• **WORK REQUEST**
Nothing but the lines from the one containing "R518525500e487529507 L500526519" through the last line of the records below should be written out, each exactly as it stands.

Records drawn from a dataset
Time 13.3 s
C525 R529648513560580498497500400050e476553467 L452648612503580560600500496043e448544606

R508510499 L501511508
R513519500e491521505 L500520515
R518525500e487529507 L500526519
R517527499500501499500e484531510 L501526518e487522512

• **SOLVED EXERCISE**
R518525500e487529507 L500526519
R517527499500501499500e484531510 L501526518e487522512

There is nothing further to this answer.